I went back to school and Karuna and I became mates, official. And sometimes we let mad Max the bell-ringer hang out with us because he’s even more certifiable than we are. Karuna’s gone from being a townie to a goth and, no kidding, she’s making her own coffin in woodwork. Mrs Atkins made me write a long story about how Jane Eyre marries Mr Rochester under false pretences and how it is when she finds out on honeymoon on the French Riviera that he’s married already and he’s tricked her. I made up how she’s furious and steals a rowing boat to escape back to England but is picked up by pirates instead. So she decides to be a pirate too and all the men pirates are in love with her and she rules the roost. And her name is Janie Jewel the Cruel, on account of all the gems she steals. And it was better than the real
Jane Eyre
any day. Mrs Atkins gave me A-minus and read it out to the class and Karuna never lets me forget it.

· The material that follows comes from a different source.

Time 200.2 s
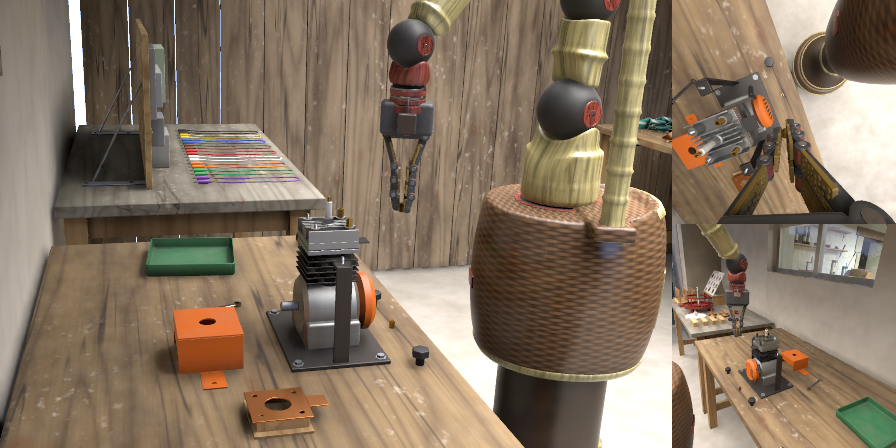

I still see Mrs Rajit once a week. Sometimes the words don’t come, so instead I draw her pictures of the sky house. Other times I tell her about everyone I met on my travels. I show her the map and describe the good people on it who were like guardian angels because they did something to help me and asked for nothing back.

Chloe, who told me about Thule.

Kim, who gave me a sandwich.

The magnet man.

The boy on the motorbike whose name I never knew, and Kirk, even, with his truckload of pigs.

Sian, who said I had a figure like a dancer.

And Phil with his sad vegan eyes giving me the cake with pretend candles, and God is sitting in him still, I bet you, and he’s taking the scenic routes and chasing the white dividers in his cheese truck, planning his next move.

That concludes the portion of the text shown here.